The result in this case

49.

If a school is unable to prevent a child being subjected to persistent bullying it may be reasonable for the parents to withdraw that child from the school. In such circumstances it will not be reasonably practicable for the child to continue to attend that school. That is not this case. We have held that Mr G has acted unreasonably in refusing to permit his son to continue to attend St George’s. There is no doubt that he has been acting in what he considers to be his son’s best interests. While we sympathise with him in the dilemma with which he has been confronted, we believe that he has taken the wrong decision. This claim is not, however, Mr G’s claim; it is the claim of his son. G has "fallen through the net". For over an academic year he has not received proper schooling.
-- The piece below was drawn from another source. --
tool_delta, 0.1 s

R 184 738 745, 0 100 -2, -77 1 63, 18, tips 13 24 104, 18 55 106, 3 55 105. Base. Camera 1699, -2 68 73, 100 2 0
This was not attributable to any breach of the duty owed to G by the Council under section 19. At all times there has been available a place at St George’s, which is a suitable school for G. It may be that a case could have been made out that the Council were in breach of duty in failing to use their powers to see that G was sent to school at St George’s. No such case has been advanced.

50.

For the reasons that we have given, we would dismiss this appeal.